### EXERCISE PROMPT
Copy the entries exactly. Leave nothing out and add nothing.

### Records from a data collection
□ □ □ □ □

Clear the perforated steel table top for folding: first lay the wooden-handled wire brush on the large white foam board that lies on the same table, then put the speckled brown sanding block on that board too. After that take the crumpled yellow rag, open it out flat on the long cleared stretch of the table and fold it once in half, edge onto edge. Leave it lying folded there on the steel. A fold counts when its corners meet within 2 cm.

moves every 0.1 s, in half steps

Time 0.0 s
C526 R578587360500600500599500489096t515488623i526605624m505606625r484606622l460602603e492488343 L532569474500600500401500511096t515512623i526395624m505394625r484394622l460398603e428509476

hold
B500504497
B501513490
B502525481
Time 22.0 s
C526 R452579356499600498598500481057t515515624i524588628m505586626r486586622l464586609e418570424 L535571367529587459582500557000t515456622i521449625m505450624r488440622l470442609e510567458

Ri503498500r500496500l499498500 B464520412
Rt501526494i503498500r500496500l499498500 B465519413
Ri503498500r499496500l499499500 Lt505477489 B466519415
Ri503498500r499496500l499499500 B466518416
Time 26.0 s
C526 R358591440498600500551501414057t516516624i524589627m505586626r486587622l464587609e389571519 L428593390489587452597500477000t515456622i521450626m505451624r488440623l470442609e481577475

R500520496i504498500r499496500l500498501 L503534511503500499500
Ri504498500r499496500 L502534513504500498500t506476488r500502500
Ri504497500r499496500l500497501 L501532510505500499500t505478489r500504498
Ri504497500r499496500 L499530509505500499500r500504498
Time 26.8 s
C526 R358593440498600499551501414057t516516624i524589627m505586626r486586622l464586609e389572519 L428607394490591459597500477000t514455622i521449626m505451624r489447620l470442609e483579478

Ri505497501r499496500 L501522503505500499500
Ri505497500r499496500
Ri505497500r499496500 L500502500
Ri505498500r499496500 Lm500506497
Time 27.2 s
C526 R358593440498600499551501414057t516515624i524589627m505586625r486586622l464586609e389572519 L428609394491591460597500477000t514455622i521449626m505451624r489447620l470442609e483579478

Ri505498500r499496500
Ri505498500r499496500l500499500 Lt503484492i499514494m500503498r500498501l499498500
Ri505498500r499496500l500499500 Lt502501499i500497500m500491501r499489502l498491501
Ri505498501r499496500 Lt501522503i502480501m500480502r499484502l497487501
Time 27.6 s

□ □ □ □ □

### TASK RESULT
Clear the perforated steel table top for folding: first lay the wooden-handled wire brush on the large white foam board that lies on the same table, then put the speckled brown sanding block on that board too. After that take the crumpled yellow rag, open it out flat on the long cleared stretch of the table and fold it once in half, edge onto edge. Leave it lying folded there on the steel. A fold counts when its corners meet within 2 cm.

moves every 0.1 s, in half steps

Time 0.0 s
C526 R578587360500600500599500489096t515488623i526605624m505606625r484606622l460602603e492488343 L532569474500600500401500511096t515512623i526395624m505394625r484394622l460398603e428509476

hold
B500504497
B501513490
B502525481
Time 22.0 s
C526 R452579356499600498598500481057t515515624i524588628m505586626r486586622l464586609e418570424 L535571367529587459582500557000t515456622i521449625m505450624r488440622l470442609e510567458

Ri503498500r500496500l499498500 B464520412
Rt501526494i503498500r500496500l499498500 B465519413
Ri503498500r499496500l499499500 Lt505477489 B466519415
Ri503498500r499496500l499499500 B466518416
Time 26.0 s
C526 R358591440498600500551501414057t516516624i524589627m505586626r486587622l464587609e389571519 L428593390489587452597500477000t515456622i521450626m505451624r488440623l470442609e481577475

R500520496i504498500r499496500l500498501 L503534511503500499500
Ri504498500r499496500 L502534513504500498500t506476488r500502500
Ri504497500r499496500l500497501 L501532510505500499500t505478489r500504498
Ri504497500r499496500 L499530509505500499500r500504498
Time 26.8 s
C526 R358593440498600499551501414057t516516624i524589627m505586626r486586622l464586609e389572519 L428607394490591459597500477000t514455622i521449626m505451624r489447620l470442609e483579478

Ri505497501r499496500 L501522503505500499500
Ri505497500r499496500
Ri505497500r499496500 L500502500
Ri505498500r499496500 Lm500506497
Time 27.2 s
C526 R358593440498600499551501414057t516515624i524589627m505586625r486586622l464586609e389572519 L428609394491591460597500477000t514455622i521449626m505451624r489447620l470442609e483579478

Ri505498500r499496500
Ri505498500r499496500l500499500 Lt503484492i499514494m500503498r500498501l499498500
Ri505498500r499496500l500499500 Lt502501499i500497500m500491501r499489502l498491501
Ri505498501r499496500 Lt501522503i502480501m500480502r499484502l497487501
Time 27.6 s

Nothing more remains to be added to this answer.